Azevedo define que el objetivo que se persigue con las UPPs es "rescatar" los territorios que antes eran dominados por criminales, disminuyendo así el poder local de los traficantes.

Pero admite que la idea de eliminar la criminalidad y la venta ilegal de drogas está fuera de las metas definidas, porque "si no ya tendríamos un proyecto fracasado".

"Hoy claro que quien tenga la intención de usar droga, el dependiente químico, va a conseguir comprar droga", dijo. "Pero el tipo que quizá esté ahí vendiendo no tiene aquel poder, aquella influencia".

Resultados

Después de tres años de esta nueva estrategia de seguridad han comenzado a aparecer balances que hasta hace un tiempo era inimaginables para muchos.

La cantidad de homicidios en los barrios que recibieron las primeras 17 UPPs se redujo 50% en promedio, informó el diario O Globo el mes pasado en base a estadísticas oficiales, lo que representa 270 muertes menos.

Los robos y asaltos también han caído de forma importante, indicó el diario.

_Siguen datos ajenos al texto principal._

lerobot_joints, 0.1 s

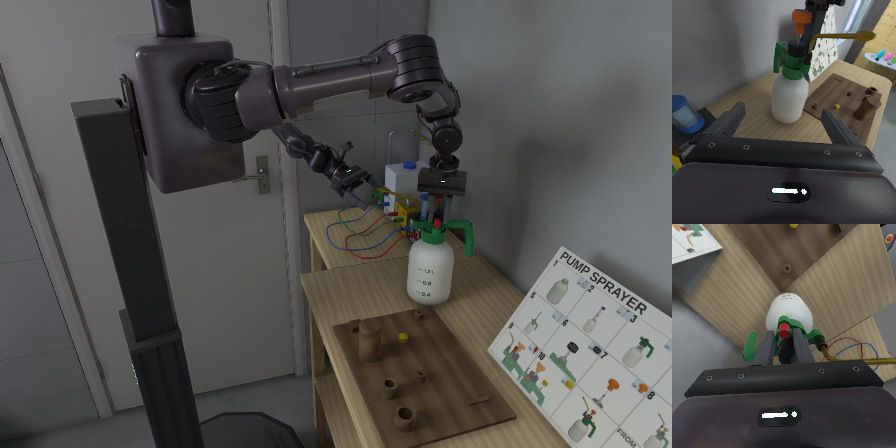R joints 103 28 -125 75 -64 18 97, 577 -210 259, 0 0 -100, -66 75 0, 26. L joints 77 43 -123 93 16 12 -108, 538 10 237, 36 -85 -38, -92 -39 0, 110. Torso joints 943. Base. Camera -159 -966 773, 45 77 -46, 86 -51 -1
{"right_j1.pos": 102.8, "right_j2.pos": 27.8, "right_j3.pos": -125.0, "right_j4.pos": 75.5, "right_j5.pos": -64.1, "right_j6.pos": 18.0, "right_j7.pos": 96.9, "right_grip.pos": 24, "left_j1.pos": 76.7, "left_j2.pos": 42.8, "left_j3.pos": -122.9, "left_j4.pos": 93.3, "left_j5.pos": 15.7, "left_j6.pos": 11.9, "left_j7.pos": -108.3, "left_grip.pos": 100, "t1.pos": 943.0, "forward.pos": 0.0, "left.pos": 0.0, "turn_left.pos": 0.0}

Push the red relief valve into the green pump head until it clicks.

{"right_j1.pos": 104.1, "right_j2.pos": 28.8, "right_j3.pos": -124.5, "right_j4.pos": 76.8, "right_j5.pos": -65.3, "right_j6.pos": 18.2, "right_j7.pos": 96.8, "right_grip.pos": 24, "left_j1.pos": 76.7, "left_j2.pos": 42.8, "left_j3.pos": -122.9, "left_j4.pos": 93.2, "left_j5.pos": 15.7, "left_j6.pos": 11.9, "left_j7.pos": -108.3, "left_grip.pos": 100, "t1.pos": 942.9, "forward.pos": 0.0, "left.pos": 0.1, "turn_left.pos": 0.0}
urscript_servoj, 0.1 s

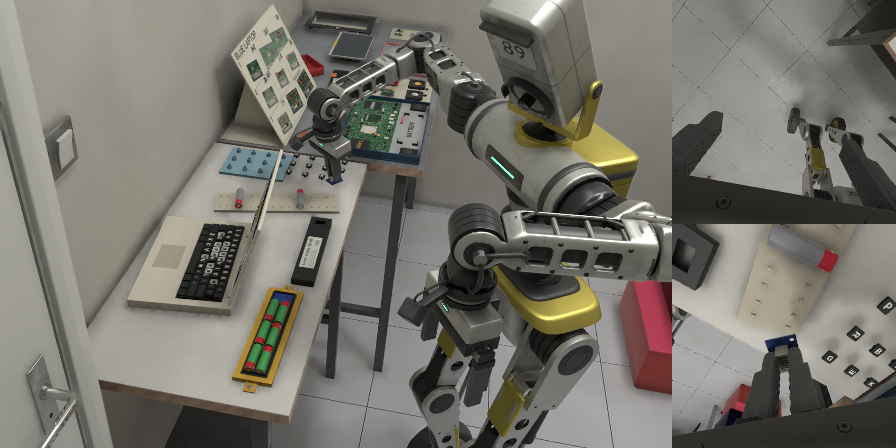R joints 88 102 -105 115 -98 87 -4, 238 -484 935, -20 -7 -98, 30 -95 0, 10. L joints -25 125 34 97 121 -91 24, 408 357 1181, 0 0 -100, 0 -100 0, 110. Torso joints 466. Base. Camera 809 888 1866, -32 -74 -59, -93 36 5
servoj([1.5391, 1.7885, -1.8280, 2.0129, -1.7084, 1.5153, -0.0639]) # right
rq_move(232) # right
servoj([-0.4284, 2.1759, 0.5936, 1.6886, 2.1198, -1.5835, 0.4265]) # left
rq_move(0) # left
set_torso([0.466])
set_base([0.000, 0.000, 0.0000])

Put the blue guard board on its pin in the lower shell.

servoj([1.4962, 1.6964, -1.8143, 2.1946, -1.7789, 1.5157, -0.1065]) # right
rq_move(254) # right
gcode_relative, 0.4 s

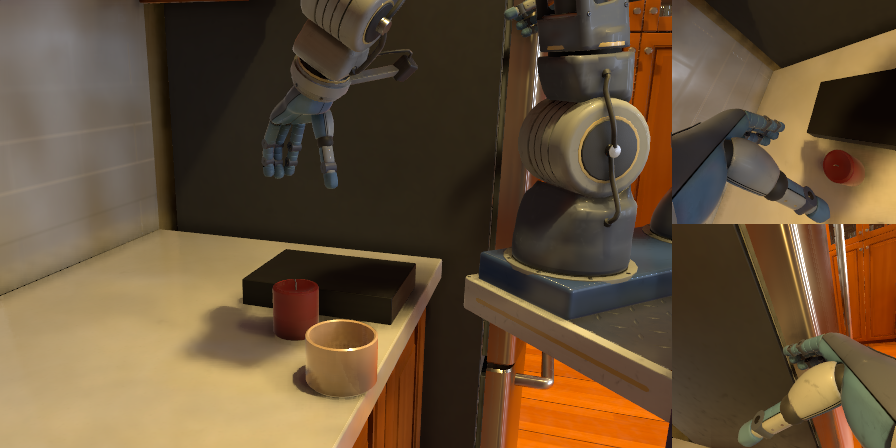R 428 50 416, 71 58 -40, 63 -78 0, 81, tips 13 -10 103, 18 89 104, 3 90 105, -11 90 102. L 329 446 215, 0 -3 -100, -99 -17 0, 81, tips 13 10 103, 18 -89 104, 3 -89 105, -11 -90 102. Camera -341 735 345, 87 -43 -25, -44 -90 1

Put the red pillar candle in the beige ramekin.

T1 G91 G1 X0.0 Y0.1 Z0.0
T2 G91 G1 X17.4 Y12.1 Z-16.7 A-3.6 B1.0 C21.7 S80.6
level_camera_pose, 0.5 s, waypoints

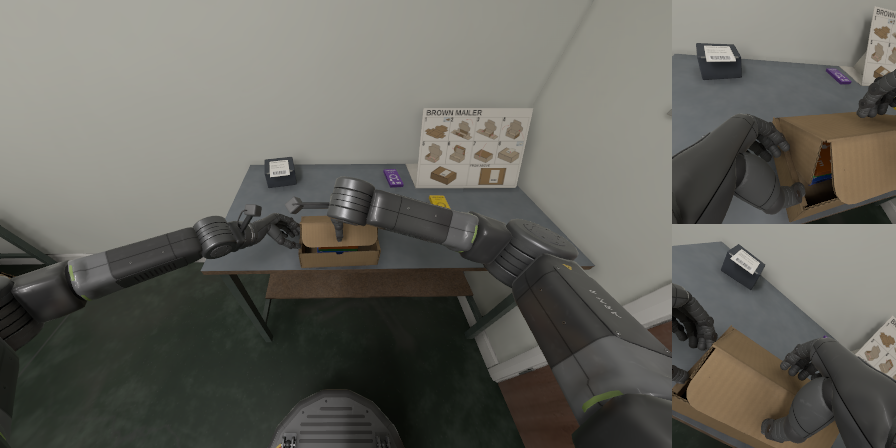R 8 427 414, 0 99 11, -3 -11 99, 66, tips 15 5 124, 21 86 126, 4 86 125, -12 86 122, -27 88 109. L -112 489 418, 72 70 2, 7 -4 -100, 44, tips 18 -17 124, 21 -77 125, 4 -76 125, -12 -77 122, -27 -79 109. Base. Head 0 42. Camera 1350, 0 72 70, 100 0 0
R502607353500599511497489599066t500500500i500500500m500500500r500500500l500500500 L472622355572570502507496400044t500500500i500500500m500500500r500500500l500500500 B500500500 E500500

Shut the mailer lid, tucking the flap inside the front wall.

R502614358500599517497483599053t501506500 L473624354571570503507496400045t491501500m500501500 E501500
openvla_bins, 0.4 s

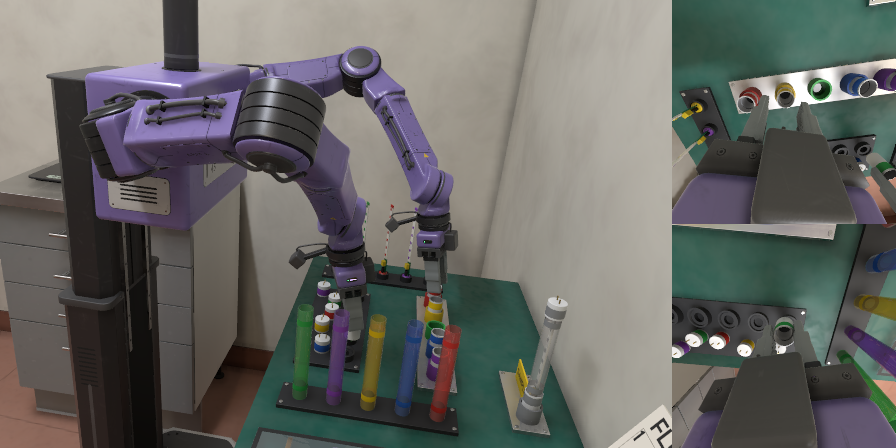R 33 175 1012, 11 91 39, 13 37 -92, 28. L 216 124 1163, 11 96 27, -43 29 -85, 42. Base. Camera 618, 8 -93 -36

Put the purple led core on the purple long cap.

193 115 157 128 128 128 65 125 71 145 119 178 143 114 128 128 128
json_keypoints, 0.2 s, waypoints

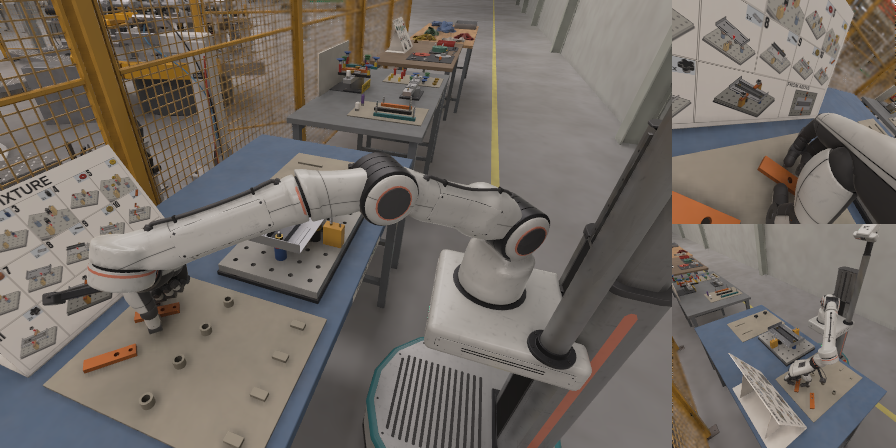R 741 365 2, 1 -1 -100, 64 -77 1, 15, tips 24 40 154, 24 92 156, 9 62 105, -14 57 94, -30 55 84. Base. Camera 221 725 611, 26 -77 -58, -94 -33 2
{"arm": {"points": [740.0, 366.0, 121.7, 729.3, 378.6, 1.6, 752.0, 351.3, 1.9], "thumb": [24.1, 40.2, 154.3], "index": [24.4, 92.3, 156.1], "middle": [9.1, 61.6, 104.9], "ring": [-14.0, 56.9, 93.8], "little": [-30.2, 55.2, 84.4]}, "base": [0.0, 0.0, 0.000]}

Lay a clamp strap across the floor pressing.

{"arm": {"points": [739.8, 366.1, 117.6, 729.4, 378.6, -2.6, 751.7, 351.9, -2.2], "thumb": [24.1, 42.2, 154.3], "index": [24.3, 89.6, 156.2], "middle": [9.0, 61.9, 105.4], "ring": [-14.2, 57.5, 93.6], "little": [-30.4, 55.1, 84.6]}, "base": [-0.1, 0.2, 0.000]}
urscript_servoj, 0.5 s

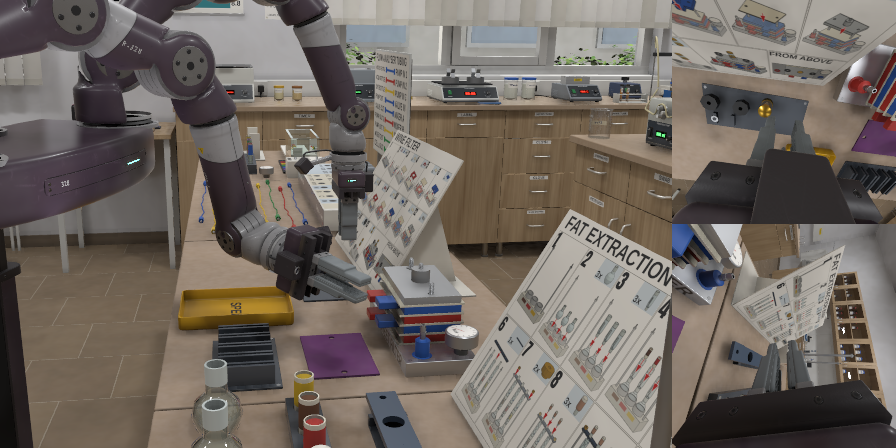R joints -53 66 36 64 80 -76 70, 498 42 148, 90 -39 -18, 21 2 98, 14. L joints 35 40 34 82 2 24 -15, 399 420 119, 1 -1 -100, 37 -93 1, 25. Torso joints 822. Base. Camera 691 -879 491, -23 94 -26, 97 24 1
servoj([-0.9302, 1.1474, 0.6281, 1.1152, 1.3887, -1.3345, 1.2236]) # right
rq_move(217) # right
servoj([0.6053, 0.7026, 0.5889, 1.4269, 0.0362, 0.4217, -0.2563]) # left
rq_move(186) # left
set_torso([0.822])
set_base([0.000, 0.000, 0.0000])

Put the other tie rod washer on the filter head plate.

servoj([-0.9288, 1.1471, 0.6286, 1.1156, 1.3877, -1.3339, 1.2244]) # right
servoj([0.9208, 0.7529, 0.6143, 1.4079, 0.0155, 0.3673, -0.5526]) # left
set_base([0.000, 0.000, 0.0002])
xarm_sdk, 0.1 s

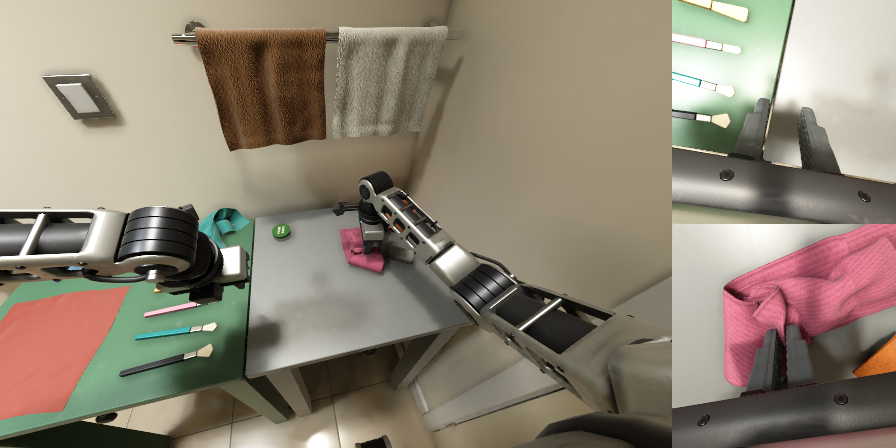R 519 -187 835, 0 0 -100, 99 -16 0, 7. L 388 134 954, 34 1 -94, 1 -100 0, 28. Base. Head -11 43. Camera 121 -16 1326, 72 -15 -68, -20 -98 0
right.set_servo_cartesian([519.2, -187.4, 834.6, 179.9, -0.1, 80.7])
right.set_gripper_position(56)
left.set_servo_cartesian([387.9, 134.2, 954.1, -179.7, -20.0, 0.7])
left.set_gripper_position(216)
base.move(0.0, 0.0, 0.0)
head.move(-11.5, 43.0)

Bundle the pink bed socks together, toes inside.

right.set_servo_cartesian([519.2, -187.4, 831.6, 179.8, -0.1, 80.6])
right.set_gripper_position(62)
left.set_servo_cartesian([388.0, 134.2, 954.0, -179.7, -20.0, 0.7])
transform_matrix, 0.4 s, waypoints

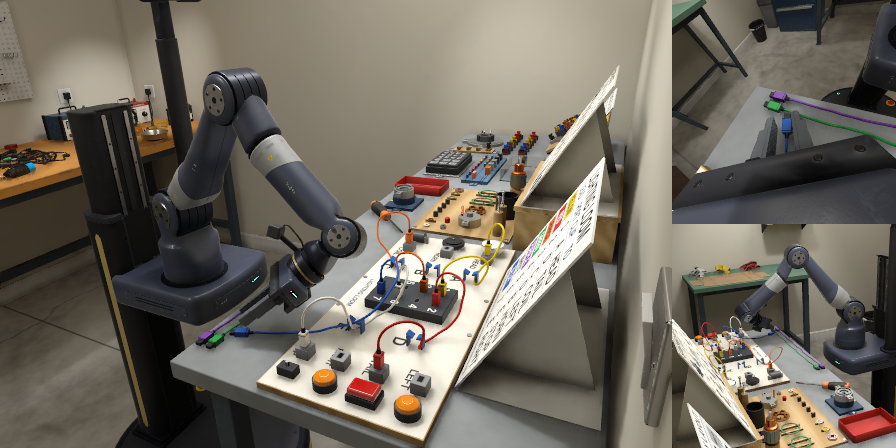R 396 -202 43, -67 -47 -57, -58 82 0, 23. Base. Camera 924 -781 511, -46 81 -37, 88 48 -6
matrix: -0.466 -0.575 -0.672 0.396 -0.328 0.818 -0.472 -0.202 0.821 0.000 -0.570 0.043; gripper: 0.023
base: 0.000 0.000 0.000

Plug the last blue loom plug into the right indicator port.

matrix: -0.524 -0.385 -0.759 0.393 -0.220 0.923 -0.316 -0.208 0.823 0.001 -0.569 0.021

Además, una encuesta del Instituto Endeavor Brasil en 23 favelas "pacificadas" divulgada este mes concluyó que dos de cada tres habitantes cree que la seguridad local mejoró tras la instalación de las UPPs.

El mismo sondeo reveló que la confianza de quienes viven en esas favelas en la policía militar aumenta: 72,4% dijo que la corrupción de los efectivos de las UPPs es inexistente o afecta a sólo una porción baja del total.

Azevedo sostuvo que "sin dudas" el nivel de corrupción en las UPPs es menor que en otras unidades policiales, por su mayor cercanía con la comunidad, que rechaza a los policías corruptos y tiende a denunciarlos.

Riesgos por delante

Sin embargo, también han surgido casos de abusos de miembros de las UPPs contra pobladores de favelas y es posible que el miedo de la gente a presentar denuncias impida que se conozcan más.

Muchos de los pobladores están acostumbrados a ver al enemigo más bien en la policía militar. Cada año cientos de sospechosos han muerto durante sus incursiones de "guerra" contra el narcotráfico.

De hecho, en algunas favelas el proceso de "pacificación" es aún incompleto, hubo enfrentamientos armados recientes, y la llegada de servicios públicos que mejoren las condiciones de vida es demasiado lenta.

Hasta ahora, los lugares donde se han implantado UPPs están próximos a sitios turísticos o a puntos importantes para que se desarrollen el Mundial de fútbol de 2014 y los Juegos Olímpicos de 2016.

Las autoridades de Río han dicho que esperan instalar un total de 40 UPPs hasta 2014.

Pero los recursos y el personal son insuficientes para llevar el modelo a toda la ciudad y los expertos dudan que así la estrategia sea sostenible.

"Lo que podemos aspirar es a que este modelo tenga un impacto sistémico, cambiando la doctrina policial, la forma en que la policía actúa y la forma en que el propio crimen actúa, con niveles menores de violencia y control territorial", dijo Cano.

A su juicio, sin ese efecto "global" habrá un riesgo de volver a la situación anterior en 2017, cuando se terminen los fondos excepcionales vinculados a los megaeventos deportivos.

"Valorización de la vida"

También existen indicios de que la nueva estrategia por ahora ni siquiera tiene legitimidad suficiente entre quienes deben llevarla adelante.

Un estudio de la Universidad Cândido Mendes indicó hace un año que siete de cada 10 policías que trabajan en las UPPs preferirían estar en batallones convencionales de policía.

El capitán de la policía militar Renato Senna admite que él mismo tuvo cierto recelo cuando le ofrecieron comandar una UPP después de haberse formado en una guerra a las drogas que le valió una marca de bala en el cuerpo.

"Por cerca de 10 años trabajé en una política de combate, de confrontación al narcotráfico. Y con eso sólo conseguí ver violencia, aumento de la violencia, y no resolución de los conflictos", dijo.

Pero aceptó el cambio y hoy comanda la UPP instalada hace dos años en la favela de Cantagalo, en el medio de Copacabana, convencido de que la nueva estrategia permite una "valorización de la vida" en la ciudad.

Senna y algunos de sus hombres caminan ahora por los estrechos corredores interiores de Cantagalo sin chalecos antibalas, aunque otros aún llevan esa protección y todos saben que aún se venden drogas por ahí.

"Infelizmente el narcotráfico todavía funciona, pero de forma más disimulada y pequeña", reconoció. "No tenemos la ilusión de acabar con el narcotráfico".